In this day and age, hackers are no longer lone actors at one workstation in a basement. They are sophisticated crime syndicates with powerful, cutting-edge technology and with more employees than most of our organizations. The stakes are high, as data is more valuable than ever, and we are only as strong as our weakest link.
To ensure top-level data security, all of ACD’s users have important responsibilities. Our infrastructure protections are stronger than ever, but we must rely on our users taking responsibility in three key areas: 1) your access information (username and password), 2) your list of users, and 3) your exported data.
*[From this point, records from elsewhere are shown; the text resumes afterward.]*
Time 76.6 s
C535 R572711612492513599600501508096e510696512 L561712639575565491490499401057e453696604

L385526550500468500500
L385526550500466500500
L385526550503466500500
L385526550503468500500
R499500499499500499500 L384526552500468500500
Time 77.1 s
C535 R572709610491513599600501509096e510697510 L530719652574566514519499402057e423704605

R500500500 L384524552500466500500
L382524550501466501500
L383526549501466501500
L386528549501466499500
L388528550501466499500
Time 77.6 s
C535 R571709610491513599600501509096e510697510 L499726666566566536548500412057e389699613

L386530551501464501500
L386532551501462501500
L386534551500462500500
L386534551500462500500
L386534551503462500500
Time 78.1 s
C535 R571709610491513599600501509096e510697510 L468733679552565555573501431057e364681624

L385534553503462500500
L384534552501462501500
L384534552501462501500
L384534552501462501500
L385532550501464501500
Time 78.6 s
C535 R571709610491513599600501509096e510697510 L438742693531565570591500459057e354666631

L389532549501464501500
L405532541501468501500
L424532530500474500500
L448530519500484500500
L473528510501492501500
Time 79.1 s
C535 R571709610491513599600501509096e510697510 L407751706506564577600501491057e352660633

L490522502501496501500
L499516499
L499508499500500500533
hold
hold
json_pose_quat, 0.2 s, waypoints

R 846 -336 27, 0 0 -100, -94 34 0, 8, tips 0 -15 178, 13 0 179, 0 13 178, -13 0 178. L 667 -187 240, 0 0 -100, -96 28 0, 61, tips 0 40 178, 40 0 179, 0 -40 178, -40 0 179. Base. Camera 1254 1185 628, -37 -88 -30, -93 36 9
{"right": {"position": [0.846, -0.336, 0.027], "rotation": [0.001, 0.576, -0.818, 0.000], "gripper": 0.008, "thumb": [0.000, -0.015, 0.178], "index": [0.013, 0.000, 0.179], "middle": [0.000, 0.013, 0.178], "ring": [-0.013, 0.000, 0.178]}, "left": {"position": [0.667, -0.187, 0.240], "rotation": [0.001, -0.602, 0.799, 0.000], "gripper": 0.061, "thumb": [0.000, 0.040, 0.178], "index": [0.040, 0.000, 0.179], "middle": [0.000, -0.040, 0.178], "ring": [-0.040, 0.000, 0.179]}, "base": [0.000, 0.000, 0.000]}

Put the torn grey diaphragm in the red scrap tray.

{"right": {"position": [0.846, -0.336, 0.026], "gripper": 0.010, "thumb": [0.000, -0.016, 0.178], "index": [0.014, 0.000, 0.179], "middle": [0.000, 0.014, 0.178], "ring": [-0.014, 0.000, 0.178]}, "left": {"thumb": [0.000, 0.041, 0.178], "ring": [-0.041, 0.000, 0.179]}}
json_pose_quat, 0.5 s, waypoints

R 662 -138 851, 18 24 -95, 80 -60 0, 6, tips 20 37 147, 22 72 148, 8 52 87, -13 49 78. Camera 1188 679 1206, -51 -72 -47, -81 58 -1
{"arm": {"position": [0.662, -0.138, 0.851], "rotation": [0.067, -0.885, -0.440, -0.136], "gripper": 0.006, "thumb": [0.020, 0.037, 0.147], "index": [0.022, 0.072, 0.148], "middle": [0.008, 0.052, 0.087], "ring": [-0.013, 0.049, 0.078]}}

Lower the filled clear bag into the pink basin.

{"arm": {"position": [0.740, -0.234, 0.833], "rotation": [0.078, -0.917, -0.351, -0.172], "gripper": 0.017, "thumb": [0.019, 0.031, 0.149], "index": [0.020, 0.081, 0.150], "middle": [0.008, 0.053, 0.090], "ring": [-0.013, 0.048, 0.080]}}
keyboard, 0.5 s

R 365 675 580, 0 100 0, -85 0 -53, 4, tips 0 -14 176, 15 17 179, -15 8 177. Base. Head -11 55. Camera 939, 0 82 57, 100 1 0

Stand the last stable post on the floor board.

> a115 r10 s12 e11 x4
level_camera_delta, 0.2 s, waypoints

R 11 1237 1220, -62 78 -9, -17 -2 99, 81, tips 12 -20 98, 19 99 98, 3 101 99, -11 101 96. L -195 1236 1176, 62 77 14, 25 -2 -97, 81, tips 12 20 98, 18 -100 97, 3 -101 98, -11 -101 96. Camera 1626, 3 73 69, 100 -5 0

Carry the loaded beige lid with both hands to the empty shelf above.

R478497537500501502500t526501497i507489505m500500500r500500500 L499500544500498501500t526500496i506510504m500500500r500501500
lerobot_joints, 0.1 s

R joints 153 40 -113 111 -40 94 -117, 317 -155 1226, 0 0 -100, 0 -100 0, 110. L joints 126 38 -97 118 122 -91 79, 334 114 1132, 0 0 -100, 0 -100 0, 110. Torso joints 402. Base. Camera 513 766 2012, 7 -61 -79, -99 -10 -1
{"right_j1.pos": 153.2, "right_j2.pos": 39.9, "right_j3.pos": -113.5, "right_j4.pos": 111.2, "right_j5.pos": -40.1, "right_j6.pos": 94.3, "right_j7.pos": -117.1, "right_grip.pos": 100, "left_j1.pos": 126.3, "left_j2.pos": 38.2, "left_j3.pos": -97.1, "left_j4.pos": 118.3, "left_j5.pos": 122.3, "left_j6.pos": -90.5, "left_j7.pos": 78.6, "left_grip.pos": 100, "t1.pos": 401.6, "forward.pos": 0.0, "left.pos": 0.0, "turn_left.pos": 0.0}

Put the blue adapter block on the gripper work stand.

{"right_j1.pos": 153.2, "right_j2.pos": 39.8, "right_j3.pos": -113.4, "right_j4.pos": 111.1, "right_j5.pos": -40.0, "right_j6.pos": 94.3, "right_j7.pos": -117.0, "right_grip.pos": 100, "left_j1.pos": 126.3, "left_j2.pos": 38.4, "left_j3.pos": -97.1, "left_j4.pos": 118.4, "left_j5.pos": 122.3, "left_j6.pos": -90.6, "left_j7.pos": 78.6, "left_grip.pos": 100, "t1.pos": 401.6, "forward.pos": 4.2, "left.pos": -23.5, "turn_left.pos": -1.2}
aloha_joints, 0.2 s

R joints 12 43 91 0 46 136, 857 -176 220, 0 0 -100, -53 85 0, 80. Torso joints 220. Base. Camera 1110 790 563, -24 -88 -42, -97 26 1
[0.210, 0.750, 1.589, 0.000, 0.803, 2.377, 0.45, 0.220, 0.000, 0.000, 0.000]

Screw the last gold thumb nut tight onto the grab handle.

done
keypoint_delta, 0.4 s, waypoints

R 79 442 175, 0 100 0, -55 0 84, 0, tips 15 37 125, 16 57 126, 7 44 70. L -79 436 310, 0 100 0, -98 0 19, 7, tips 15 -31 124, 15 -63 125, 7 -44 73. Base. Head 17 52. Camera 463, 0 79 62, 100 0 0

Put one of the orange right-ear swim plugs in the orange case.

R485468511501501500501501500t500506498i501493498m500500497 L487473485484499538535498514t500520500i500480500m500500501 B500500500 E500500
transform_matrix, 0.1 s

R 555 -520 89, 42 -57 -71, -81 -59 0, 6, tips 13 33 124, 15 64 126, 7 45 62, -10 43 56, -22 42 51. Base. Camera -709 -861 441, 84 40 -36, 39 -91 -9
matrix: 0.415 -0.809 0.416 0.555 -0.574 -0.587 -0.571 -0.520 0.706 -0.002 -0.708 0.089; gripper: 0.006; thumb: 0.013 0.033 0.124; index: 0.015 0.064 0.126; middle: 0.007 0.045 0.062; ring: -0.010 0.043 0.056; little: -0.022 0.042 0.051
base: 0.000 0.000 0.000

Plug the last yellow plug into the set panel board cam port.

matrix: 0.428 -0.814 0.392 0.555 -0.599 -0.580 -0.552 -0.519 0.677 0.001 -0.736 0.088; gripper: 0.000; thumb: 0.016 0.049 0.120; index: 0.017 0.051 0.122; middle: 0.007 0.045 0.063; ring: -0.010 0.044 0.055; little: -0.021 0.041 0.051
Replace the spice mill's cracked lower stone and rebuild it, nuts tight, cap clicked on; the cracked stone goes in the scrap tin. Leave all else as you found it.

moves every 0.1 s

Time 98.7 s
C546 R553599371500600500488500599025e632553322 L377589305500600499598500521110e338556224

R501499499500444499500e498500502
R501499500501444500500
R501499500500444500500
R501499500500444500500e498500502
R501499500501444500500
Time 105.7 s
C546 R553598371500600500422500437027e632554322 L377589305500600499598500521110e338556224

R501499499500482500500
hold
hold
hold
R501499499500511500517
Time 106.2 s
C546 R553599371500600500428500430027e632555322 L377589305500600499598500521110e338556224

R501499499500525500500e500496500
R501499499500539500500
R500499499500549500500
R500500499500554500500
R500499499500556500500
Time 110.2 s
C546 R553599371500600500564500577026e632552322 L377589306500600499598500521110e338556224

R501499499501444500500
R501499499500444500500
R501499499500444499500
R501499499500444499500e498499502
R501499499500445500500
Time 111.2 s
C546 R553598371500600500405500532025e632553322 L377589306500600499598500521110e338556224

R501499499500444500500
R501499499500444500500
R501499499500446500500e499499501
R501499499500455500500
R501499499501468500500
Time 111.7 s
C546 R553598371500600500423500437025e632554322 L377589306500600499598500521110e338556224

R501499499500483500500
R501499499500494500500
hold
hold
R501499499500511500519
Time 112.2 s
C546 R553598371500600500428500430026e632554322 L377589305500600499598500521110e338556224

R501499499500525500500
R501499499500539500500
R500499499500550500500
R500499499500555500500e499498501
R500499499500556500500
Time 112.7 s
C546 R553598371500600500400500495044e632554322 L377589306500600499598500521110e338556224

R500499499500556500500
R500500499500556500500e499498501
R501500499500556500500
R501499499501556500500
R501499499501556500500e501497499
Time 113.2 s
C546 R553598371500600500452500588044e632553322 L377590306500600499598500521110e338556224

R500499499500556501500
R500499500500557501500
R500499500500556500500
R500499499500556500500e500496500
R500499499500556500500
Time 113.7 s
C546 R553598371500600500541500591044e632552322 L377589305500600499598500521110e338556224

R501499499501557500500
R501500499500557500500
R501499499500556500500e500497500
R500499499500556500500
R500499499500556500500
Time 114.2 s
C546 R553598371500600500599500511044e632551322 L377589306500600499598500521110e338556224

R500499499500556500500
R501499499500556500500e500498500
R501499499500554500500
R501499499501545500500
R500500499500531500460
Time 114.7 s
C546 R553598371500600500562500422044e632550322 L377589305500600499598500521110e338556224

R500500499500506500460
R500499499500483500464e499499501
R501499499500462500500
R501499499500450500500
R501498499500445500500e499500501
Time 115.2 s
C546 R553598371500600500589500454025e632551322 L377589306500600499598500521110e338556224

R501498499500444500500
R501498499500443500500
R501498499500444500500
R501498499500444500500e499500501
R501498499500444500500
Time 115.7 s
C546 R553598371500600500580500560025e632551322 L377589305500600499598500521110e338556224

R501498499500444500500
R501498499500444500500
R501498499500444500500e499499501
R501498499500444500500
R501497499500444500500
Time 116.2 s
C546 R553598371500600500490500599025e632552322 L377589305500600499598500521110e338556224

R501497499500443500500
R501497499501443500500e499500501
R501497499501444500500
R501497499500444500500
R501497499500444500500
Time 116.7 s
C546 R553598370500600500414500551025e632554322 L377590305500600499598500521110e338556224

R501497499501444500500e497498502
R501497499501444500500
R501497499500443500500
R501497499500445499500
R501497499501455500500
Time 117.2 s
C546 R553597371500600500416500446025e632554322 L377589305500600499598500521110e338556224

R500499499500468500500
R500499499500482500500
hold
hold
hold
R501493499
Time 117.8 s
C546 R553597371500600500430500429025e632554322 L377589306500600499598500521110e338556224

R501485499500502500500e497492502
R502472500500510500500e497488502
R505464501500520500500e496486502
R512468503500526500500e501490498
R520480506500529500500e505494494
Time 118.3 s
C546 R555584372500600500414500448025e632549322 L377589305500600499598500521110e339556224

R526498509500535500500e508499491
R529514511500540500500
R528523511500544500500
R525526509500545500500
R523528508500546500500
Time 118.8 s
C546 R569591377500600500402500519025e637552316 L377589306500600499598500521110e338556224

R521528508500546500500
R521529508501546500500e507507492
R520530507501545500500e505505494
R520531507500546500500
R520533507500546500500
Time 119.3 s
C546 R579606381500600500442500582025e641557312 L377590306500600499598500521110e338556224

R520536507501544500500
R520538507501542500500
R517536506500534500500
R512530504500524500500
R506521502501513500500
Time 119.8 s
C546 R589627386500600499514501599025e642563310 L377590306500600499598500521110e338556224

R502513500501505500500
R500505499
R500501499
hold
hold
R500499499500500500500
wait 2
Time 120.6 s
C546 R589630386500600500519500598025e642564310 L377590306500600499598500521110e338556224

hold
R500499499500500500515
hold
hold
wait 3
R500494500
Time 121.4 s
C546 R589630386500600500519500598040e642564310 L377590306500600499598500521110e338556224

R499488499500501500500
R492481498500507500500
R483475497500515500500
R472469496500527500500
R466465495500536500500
When it comes to your access information, ACD systems ensure you have two-form factor authentication, very strong password quality and that your password is updated regularly. But, as a user of our system, it’s your responsibility to:
- ensure your password is not written down or stored electronically on your computer hard drive
- ensure your browser cannot be accessed by anyone but you, especially if you use a service like Last Pass or Google Password Manager
- ensure your computer locks behind a password or pin after inactivity or upon start-up
- ensure your computer, antivirus, and firewall are set to update automatically and that you restart often
- ensure your internet connection is private and that you NEVER access ACD systems from public Wi-Fi
In terms of managing users in our system, communication is key. It’s vital that ACD is notified to remove access when your employees or volunteers change. Ideally, we ask that you notify us before one of your users is no longer on staff.
Finally, when it comes to your exported data, ACD wants you to be able to access reports and download data easily. But with ease comes risk. It’s imperative that users that do not need to download data or view reports are not given that permission, and ACD can easily accommodate permissions requests. Even better – remove the need to download data altogether by utilizing API integrations and/or automated file postings to secure FTP locations. We also strongly recommend that you never email exported information or attachments with personally identifiable information. Use share links with restricted access permissions, instead.
We have your back, but we also need to make sure they are the right backs! While ACD’s systems are designed with layered defenses to protect against external threats, transmit data securely, and ensure we can isolate and mitigate threats, if detected. But, in the end, every single one of us has a role to play to ensure the highest levels of security. When we all understand our responsibilities and follow best practices, we can all rest easy.